This week, please respnd to the reading of your choice.
Richard L. Bushman, Chapter 1, “The Gentrification of Rural Delaware,” pp. 3- 29; Chapter 2, “Courtesy Books,” pp. 30-60, and Chapter 3, “Bodies and Minds,” pp. 61-99, in The Refinement of America: Persons, Houses, Cities (New York: Vintage Books, 1993).
Barbara G. Carson, “Customs and Manners: Ranks and Fashion at Mealtime,” in Ambitious Appetites: Dining, Behavior, and Patterns of Consumption in Federal Washington (AIA Press, 1990), 59-73.
Rodris Roth, “Tea-Drinking in Eighteenth-Century America: Its Etiquette and Equipage,” in Material Life in America, 1600-1860, edited by Robert Blair St. George (Boston: Northeastern University Press, 1988), 439-462.
If you don't understand something about the readings, please ask questions in your response.
3 comments:
The one reading that really caught my interest was Ambitious Appetites: Dining, Behavior, and Patterns of Consumption in Federal Washington. by Barbara G. Carson The topic itself isn't farely new but it sparks the imagination of what it would have been like in the 18th and 19th century. For some odd reason I didn't know that Americans ate their food with a knife even though they had forks in some cases.
You see it all the time in period movies and westerns but never think about the underlying culture. I can't imagine eating with a knife especially since there is that huge risk of cutting yourself. In the chapter we not only see the evolution of dinner utensils but also etiquette. I think the quote: "They noted the wolfish haste of American eaters, the lack of conversation at the table, the scarcity of napkins, and the practice of knife-eating." on page 61 sums up the whole chapter perfectly.

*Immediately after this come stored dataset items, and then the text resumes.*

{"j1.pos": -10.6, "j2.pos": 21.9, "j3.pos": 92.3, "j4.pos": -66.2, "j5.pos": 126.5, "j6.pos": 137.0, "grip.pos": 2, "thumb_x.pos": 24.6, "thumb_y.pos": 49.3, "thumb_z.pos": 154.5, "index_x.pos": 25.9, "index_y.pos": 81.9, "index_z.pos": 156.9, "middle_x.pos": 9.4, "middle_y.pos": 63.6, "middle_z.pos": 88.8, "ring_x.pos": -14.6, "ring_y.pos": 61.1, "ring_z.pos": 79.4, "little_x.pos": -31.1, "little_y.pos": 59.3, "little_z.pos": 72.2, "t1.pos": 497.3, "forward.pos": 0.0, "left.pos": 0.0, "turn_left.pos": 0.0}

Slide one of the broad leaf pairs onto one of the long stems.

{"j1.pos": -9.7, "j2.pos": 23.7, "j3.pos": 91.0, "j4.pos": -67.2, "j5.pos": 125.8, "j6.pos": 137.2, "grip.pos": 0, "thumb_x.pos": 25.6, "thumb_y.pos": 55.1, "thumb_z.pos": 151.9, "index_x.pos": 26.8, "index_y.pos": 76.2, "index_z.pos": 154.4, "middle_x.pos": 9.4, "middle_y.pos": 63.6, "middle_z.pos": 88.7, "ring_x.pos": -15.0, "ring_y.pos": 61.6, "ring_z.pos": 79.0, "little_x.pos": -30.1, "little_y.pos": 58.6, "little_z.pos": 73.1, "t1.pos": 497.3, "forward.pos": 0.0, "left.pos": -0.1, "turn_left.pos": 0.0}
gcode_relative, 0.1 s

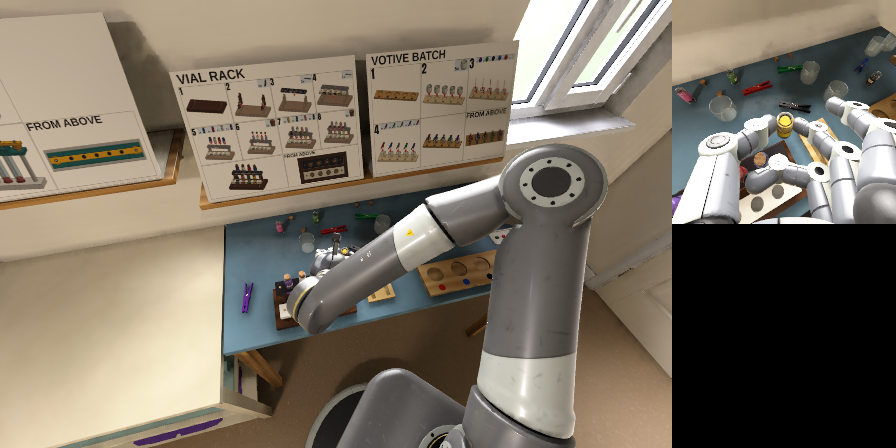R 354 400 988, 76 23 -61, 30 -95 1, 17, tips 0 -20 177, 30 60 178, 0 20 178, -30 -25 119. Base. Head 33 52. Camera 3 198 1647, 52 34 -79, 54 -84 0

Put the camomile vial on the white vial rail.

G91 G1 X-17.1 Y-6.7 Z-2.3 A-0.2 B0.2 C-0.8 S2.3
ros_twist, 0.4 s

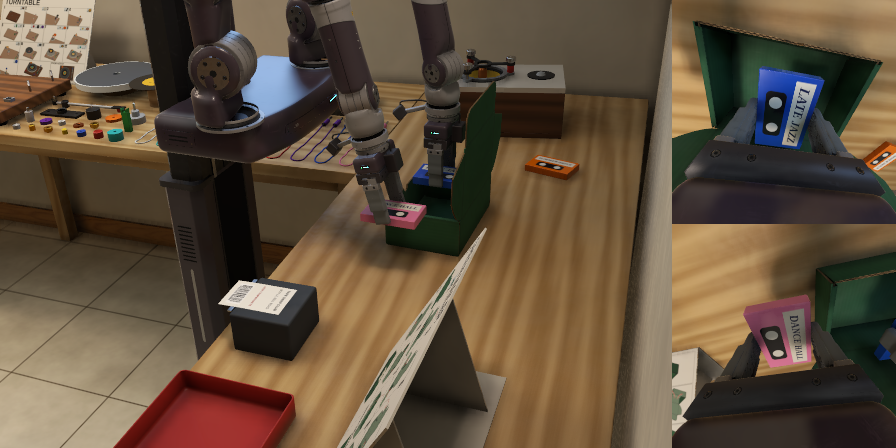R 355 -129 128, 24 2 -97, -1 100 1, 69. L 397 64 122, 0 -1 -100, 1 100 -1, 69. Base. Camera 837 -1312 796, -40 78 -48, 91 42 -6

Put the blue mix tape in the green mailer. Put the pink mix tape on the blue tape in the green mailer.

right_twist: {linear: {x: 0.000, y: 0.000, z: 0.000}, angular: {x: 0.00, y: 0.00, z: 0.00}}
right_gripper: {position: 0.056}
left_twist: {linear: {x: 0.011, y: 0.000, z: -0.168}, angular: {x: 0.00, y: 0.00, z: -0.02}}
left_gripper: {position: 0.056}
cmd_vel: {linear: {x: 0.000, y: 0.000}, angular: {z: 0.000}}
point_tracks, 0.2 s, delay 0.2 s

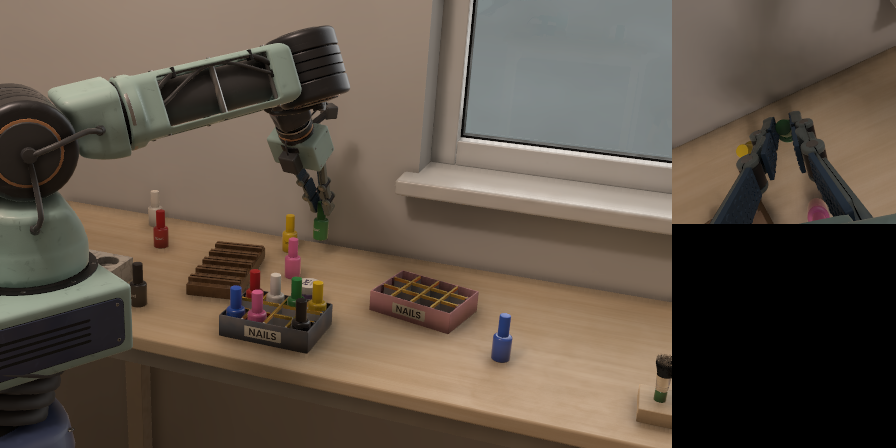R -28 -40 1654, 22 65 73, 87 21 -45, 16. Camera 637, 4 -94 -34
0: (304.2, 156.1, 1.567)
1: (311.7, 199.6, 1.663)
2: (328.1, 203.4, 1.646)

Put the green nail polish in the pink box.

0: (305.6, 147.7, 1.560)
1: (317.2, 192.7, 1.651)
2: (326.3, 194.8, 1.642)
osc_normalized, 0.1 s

The quote also reminds me of a couple of chapters we've read so far in the class that discuss books on etiquette well into the late 1930s. I wish there was more information in the articles that directed itself into that type of research. It makes me really interested in American culture when I see how people were expected to act and go on while consuming their food.
I wish I had more meaningful insight on these chapters, but basically I found them pretty amusing. Particularly Bushman's "The Refinement of America" Chapter 3. He spoke about the meaning of gentility, and what was expected of people. What really struck me was that it was not only about physical appearance but also "the mind" and that certain people just don't have the air of gentility regardless of how well they are dressed or how wealthy they are. Similar to what Qaaim said, I also found the eating habits interesting. I didn't know that they ate with knives either, or that they didn't have furniture to eat on. Carson said in "Ambitious Appetites" that silverware was actually a sign of status at that time, which now seems rather ridiculous.
The first thing that came to mind when reading the introduction of Ambitious Appetites was an answer to the question about how we can discover the manners of people in the past. It seems if you trace the evolution of table manners since the 1960s you will have plenty of information about the digression manners have taken. We can use this information as a constant and discover the pattern of digression. With this pattern established we can take what little evidence we have of the past and create an idea of how there manners would have been, just by following the pattern in reverse. I know it sounds problematic but i think this would give us a good idea of where we came from know where we have been at the past 50 or so years.
The sucket fork was like the original design for the spork. It makes you wonder if they had KFC Bowls back then, since every evolution of eating utensils was born out of necessity.
This article had so many facts in it, but more impressive then the facts was the research that went into them. Old inventory records and random comments made by people during meals all put together to develop ideas of dining culture. This is a great lesson to learn about research. Some times you can get the most relevant information from what looks like a not very relevant source.